[GitHubSession] Rate limit management for authenticated user seems broken
I was playing with the GitHub API in order to extract some repositories metadata and used the GitHubSession
class from swh.core.github.utils
in order to benefit from rate limit management implemented in it.
I used a personal access token in order to perform authenticated calls and have higher rate limit.
As I had to query metadata for more than 10000 repositories, I quickly reached the 5000 API calls limit allowed per hour.
However, I was surprised that the GitHubSession
class did not detect that rate limit was reached as no info message
was printed about it and next API requests were executed instead of sleeping until the current rate limit window is reseted.

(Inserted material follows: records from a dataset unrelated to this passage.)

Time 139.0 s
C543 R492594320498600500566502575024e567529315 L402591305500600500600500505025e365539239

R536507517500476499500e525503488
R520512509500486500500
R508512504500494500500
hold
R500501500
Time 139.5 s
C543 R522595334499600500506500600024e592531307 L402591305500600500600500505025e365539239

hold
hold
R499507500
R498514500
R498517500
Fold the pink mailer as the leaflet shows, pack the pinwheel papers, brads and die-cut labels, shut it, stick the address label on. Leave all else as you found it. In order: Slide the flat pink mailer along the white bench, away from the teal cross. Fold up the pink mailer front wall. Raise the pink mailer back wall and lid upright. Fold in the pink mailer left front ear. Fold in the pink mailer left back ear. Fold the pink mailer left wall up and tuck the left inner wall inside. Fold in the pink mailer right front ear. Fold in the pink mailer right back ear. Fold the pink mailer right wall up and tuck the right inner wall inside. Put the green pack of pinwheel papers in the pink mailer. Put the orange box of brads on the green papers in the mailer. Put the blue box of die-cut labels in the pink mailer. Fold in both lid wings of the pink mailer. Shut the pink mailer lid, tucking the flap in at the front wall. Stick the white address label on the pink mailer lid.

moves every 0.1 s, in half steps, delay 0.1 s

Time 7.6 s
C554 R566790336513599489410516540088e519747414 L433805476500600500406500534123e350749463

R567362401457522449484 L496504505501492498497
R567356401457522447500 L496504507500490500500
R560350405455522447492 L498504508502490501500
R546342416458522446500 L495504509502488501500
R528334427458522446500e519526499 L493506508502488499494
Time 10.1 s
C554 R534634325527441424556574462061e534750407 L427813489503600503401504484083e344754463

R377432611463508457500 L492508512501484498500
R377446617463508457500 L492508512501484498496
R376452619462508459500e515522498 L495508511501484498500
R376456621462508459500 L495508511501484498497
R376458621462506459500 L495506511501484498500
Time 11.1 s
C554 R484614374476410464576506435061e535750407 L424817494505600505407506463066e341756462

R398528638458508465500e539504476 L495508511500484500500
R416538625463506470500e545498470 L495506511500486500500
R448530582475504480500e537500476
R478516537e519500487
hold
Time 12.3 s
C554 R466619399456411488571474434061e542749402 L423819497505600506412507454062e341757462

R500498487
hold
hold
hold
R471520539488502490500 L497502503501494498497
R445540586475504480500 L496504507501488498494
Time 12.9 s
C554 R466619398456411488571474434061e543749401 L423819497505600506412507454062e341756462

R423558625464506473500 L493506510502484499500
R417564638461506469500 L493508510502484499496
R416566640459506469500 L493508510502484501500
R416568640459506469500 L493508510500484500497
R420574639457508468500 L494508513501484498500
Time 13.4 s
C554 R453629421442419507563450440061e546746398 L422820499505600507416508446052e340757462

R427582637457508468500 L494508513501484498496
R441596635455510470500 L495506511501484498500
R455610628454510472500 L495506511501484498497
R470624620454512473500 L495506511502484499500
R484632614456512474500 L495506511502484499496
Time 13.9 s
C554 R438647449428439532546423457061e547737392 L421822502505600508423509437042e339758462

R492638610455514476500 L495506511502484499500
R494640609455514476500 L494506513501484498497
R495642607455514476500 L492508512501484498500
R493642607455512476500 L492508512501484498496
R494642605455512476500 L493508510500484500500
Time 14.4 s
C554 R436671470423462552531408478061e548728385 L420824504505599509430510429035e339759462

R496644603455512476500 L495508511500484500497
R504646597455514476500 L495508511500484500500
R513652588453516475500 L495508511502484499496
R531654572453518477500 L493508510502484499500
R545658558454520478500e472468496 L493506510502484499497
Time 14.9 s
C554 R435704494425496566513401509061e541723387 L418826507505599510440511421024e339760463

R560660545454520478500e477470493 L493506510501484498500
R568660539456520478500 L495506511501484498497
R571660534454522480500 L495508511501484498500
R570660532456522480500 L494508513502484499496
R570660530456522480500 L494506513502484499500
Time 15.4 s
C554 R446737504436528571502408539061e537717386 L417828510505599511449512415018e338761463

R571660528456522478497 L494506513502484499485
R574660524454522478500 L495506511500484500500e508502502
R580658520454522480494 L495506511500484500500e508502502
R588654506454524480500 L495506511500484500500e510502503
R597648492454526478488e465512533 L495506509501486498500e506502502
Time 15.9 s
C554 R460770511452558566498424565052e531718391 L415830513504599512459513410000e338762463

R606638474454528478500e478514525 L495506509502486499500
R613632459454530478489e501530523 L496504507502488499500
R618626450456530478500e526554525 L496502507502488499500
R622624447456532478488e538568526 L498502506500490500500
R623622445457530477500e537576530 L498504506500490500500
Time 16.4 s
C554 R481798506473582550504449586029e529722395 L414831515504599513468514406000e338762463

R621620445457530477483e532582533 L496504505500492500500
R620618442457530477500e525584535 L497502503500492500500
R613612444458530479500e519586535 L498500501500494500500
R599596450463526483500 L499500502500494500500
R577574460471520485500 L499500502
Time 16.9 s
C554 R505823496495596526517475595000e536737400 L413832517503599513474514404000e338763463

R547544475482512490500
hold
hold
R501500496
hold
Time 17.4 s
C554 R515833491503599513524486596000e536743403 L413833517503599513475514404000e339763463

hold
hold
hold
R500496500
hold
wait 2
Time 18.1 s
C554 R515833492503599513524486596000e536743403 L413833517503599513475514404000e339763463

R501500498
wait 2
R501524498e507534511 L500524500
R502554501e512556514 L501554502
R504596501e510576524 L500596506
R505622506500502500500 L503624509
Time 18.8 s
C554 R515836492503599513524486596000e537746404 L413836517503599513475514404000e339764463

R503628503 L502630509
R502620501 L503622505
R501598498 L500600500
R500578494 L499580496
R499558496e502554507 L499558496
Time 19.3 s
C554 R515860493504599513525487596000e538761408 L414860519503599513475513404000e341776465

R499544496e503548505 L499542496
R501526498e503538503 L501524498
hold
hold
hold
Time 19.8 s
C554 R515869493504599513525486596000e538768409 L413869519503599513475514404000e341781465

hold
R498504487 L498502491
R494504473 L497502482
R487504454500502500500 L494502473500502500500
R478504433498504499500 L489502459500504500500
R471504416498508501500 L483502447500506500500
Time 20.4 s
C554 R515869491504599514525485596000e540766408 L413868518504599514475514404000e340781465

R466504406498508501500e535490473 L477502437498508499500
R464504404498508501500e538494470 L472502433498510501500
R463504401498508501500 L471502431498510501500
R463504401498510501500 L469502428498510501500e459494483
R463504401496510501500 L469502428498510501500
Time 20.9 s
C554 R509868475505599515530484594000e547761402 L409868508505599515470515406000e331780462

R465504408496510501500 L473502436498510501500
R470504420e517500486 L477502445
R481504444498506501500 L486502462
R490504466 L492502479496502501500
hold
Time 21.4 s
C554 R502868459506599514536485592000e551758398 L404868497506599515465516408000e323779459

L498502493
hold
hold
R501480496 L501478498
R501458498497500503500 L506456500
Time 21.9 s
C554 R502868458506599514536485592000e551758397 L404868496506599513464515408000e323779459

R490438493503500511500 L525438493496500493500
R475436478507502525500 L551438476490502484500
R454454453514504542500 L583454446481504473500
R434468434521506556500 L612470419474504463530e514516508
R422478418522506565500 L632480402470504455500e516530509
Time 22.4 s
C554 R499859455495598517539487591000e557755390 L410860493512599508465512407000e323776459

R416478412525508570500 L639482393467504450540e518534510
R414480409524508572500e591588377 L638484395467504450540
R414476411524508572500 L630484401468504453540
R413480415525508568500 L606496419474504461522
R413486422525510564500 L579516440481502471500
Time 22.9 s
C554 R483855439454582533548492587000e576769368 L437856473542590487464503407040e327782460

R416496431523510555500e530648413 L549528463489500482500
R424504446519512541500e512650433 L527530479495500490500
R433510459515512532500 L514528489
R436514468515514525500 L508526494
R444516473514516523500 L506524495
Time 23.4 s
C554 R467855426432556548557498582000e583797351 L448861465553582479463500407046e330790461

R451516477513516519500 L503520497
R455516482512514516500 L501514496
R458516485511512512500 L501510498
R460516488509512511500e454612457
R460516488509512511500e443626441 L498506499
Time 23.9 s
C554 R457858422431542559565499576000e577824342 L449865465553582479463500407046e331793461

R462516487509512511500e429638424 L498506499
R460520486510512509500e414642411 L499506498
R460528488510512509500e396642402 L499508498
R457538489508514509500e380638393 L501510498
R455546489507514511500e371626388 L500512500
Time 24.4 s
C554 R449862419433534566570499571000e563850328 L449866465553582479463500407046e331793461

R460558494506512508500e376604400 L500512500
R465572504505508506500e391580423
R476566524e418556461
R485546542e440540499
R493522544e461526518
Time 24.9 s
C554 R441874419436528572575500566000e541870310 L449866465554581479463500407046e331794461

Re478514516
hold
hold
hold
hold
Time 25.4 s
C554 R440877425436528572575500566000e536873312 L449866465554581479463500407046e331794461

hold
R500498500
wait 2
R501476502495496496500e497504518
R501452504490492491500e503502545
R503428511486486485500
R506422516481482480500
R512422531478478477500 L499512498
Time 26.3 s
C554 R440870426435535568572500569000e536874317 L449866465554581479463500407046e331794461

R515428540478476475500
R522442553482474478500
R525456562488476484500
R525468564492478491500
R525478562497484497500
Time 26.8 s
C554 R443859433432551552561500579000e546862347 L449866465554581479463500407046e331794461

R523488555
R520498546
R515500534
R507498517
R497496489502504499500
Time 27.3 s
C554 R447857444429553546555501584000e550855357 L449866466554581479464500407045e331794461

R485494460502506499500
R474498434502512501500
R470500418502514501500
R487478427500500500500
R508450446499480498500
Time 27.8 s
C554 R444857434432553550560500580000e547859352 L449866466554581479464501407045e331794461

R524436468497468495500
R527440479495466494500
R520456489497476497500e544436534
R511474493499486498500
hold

While my current rate limit window was not reseted, I issued this curl
command to get more details about GitHub API response:
$ curl -i -H "Authorization: token $GH_TOKEN" https://api.github.com/repos/ankitnigam1985/data-science-books
HTTP/2 403
server: GitHub.com
date: Tue, 18 Apr 2023 13:06:02 GMT
content-type: application/json; charset=utf-8
content-length: 168
x-ratelimit-limit: 5000
x-ratelimit-remaining: 0
x-ratelimit-reset: 1681823340
x-ratelimit-used: 5000
x-ratelimit-resource: core
x-oauth-scopes: repo
x-accepted-oauth-scopes: repo
github-authentication-token-expiration: 2023-05-18 12:06:22 UTC
x-github-media-type: github.v3; format=json
access-control-expose-headers: ETag, Link, Location, Retry-After, X-GitHub-OTP, X-RateLimit-Limit, X-RateLimit-Remaining, X-RateLimit-Used, X-RateLimit-Resource, X-RateLimit-Reset, X-OAuth-Scopes, X-Accepted-OAuth-Scopes, X-Poll-Interval, X-GitHub-Media-Type, X-GitHub-SSO, X-GitHub-Request-Id, Deprecation, Sunset
access-control-allow-origin: *
strict-transport-security: max-age=31536000; includeSubdomains; preload
x-frame-options: deny
x-content-type-options: nosniff
x-xss-protection: 0
referrer-policy: origin-when-cross-origin, strict-origin-when-cross-origin
content-security-policy: default-src 'none'
vary: Accept-Encoding, Accept, X-Requested-With
x-github-request-id: B8A2:EEDC:E8F103:EA8CEC:643E95BA
{
"message": "API rate limit exceeded for user ID 5493543.",
"documentation_url": "https://docs.github.com/rest/overview/resources-in-the-rest-api#rate-limiting"
}
So for authenticated users, GitHub API currently returns a 403 status code with an explicit message about being rate limited.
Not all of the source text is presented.